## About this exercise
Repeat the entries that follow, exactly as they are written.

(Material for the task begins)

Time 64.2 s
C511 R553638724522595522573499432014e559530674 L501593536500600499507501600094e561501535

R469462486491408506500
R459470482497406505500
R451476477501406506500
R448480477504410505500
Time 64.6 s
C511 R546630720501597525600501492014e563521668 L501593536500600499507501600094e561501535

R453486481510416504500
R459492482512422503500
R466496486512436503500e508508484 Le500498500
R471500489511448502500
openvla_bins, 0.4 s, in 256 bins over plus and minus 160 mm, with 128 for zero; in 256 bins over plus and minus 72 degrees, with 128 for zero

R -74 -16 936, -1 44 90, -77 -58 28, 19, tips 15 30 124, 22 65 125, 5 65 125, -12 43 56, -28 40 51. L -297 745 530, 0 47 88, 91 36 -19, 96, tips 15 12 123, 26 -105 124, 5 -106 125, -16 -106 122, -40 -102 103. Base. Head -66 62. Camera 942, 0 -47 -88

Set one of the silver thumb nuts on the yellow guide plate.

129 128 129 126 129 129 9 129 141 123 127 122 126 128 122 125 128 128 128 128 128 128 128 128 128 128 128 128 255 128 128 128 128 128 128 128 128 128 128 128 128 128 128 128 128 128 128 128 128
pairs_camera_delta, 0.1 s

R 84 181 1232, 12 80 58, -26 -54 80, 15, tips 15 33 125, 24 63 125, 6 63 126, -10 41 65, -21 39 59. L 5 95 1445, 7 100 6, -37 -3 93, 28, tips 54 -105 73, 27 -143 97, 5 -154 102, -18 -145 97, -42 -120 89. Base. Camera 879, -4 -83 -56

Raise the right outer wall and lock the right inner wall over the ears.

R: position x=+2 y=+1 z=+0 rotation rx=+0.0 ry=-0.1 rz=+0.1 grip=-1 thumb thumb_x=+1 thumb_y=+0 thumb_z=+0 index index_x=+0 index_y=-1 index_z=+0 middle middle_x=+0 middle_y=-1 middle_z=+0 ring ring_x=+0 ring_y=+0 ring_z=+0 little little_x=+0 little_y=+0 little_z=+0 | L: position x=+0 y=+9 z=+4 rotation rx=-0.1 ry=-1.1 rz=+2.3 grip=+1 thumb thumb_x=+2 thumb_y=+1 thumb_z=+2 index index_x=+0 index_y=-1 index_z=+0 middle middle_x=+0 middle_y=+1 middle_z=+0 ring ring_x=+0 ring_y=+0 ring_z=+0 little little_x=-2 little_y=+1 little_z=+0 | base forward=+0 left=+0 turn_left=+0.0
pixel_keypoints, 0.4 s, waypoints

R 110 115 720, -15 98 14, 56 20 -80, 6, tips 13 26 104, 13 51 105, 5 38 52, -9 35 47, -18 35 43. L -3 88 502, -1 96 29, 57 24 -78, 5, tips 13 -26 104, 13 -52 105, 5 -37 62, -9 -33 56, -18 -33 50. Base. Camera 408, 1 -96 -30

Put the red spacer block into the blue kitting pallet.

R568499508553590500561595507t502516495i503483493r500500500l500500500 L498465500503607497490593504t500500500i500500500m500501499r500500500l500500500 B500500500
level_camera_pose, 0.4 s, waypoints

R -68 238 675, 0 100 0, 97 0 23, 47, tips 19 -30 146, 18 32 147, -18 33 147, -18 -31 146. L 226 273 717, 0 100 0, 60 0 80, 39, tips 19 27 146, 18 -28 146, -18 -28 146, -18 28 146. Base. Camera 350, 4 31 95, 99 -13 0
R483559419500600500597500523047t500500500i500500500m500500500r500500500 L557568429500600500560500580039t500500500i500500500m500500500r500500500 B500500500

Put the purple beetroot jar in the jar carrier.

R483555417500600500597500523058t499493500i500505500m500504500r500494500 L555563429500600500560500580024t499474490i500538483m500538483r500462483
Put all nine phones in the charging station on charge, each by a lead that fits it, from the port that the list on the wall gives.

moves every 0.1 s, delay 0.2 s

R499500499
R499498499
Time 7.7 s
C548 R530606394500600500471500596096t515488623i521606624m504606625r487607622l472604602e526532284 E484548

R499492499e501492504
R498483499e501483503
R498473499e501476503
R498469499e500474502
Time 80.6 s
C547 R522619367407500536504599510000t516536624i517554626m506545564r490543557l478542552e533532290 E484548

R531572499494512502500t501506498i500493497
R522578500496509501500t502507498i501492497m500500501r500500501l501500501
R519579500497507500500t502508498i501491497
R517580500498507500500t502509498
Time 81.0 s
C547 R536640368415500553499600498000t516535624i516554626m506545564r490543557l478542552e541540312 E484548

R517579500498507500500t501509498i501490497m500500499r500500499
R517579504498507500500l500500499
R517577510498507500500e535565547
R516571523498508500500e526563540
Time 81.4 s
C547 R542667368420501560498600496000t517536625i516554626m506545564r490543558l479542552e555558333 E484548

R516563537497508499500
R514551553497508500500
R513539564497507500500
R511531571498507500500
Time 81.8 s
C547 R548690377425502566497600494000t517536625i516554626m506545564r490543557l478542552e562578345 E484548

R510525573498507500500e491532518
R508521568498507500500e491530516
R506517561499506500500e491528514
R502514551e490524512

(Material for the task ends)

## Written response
Time 64.2 s
C511 R553638724522595522573499432014e559530674 L501593536500600499507501600094e561501535

R469462486491408506500
R459470482497406505500
R451476477501406506500
R448480477504410505500
Time 64.6 s
C511 R546630720501597525600501492014e563521668 L501593536500600499507501600094e561501535

R453486481510416504500
R459492482512422503500
R466496486512436503500e508508484 Le500498500
R471500489511448502500
openvla_bins, 0.4 s, in 256 bins over plus and minus 160 mm, with 128 for zero; in 256 bins over plus and minus 72 degrees, with 128 for zero

R -74 -16 936, -1 44 90, -77 -58 28, 19, tips 15 30 124, 22 65 125, 5 65 125, -12 43 56, -28 40 51. L -297 745 530, 0 47 88, 91 36 -19, 96, tips 15 12 123, 26 -105 124, 5 -106 125, -16 -106 122, -40 -102 103. Base. Head -66 62. Camera 942, 0 -47 -88

Set one of the silver thumb nuts on the yellow guide plate.

129 128 129 126 129 129 9 129 141 123 127 122 126 128 122 125 128 128 128 128 128 128 128 128 128 128 128 128 255 128 128 128 128 128 128 128 128 128 128 128 128 128 128 128 128 128 128 128 128
pairs_camera_delta, 0.1 s

R 84 181 1232, 12 80 58, -26 -54 80, 15, tips 15 33 125, 24 63 125, 6 63 126, -10 41 65, -21 39 59. L 5 95 1445, 7 100 6, -37 -3 93, 28, tips 54 -105 73, 27 -143 97, 5 -154 102, -18 -145 97, -42 -120 89. Base. Camera 879, -4 -83 -56

Raise the right outer wall and lock the right inner wall over the ears.

R: position x=+2 y=+1 z=+0 rotation rx=+0.0 ry=-0.1 rz=+0.1 grip=-1 thumb thumb_x=+1 thumb_y=+0 thumb_z=+0 index index_x=+0 index_y=-1 index_z=+0 middle middle_x=+0 middle_y=-1 middle_z=+0 ring ring_x=+0 ring_y=+0 ring_z=+0 little little_x=+0 little_y=+0 little_z=+0 | L: position x=+0 y=+9 z=+4 rotation rx=-0.1 ry=-1.1 rz=+2.3 grip=+1 thumb thumb_x=+2 thumb_y=+1 thumb_z=+2 index index_x=+0 index_y=-1 index_z=+0 middle middle_x=+0 middle_y=+1 middle_z=+0 ring ring_x=+0 ring_y=+0 ring_z=+0 little little_x=-2 little_y=+1 little_z=+0 | base forward=+0 left=+0 turn_left=+0.0
pixel_keypoints, 0.4 s, waypoints

R 110 115 720, -15 98 14, 56 20 -80, 6, tips 13 26 104, 13 51 105, 5 38 52, -9 35 47, -18 35 43. L -3 88 502, -1 96 29, 57 24 -78, 5, tips 13 -26 104, 13 -52 105, 5 -37 62, -9 -33 56, -18 -33 50. Base. Camera 408, 1 -96 -30

Put the red spacer block into the blue kitting pallet.

R568499508553590500561595507t502516495i503483493r500500500l500500500 L498465500503607497490593504t500500500i500500500m500501499r500500500l500500500 B500500500
level_camera_pose, 0.4 s, waypoints

R -68 238 675, 0 100 0, 97 0 23, 47, tips 19 -30 146, 18 32 147, -18 33 147, -18 -31 146. L 226 273 717, 0 100 0, 60 0 80, 39, tips 19 27 146, 18 -28 146, -18 -28 146, -18 28 146. Base. Camera 350, 4 31 95, 99 -13 0
R483559419500600500597500523047t500500500i500500500m500500500r500500500 L557568429500600500560500580039t500500500i500500500m500500500r500500500 B500500500

Put the purple beetroot jar in the jar carrier.

R483555417500600500597500523058t499493500i500505500m500504500r500494500 L555563429500600500560500580024t499474490i500538483m500538483r500462483
Put all nine phones in the charging station on charge, each by a lead that fits it, from the port that the list on the wall gives.

moves every 0.1 s, delay 0.2 s

R499500499
R499498499
Time 7.7 s
C548 R530606394500600500471500596096t515488623i521606624m504606625r487607622l472604602e526532284 E484548

R499492499e501492504
R498483499e501483503
R498473499e501476503
R498469499e500474502
Time 80.6 s
C547 R522619367407500536504599510000t516536624i517554626m506545564r490543557l478542552e533532290 E484548

R531572499494512502500t501506498i500493497
R522578500496509501500t502507498i501492497m500500501r500500501l501500501
R519579500497507500500t502508498i501491497
R517580500498507500500t502509498
Time 81.0 s
C547 R536640368415500553499600498000t516535624i516554626m506545564r490543557l478542552e541540312 E484548

R517579500498507500500t501509498i501490497m500500499r500500499
R517579504498507500500l500500499
R517577510498507500500e535565547
R516571523498508500500e526563540
Time 81.4 s
C547 R542667368420501560498600496000t517536625i516554626m506545564r490543558l479542552e555558333 E484548

R516563537497508499500
R514551553497508500500
R513539564497507500500
R511531571498507500500
Time 81.8 s
C547 R548690377425502566497600494000t517536625i516554626m506545564r490543557l478542552e562578345 E484548

R510525573498507500500e491532518
R508521568498507500500e491530516
R506517561499506500500e491528514
R502514551e490524512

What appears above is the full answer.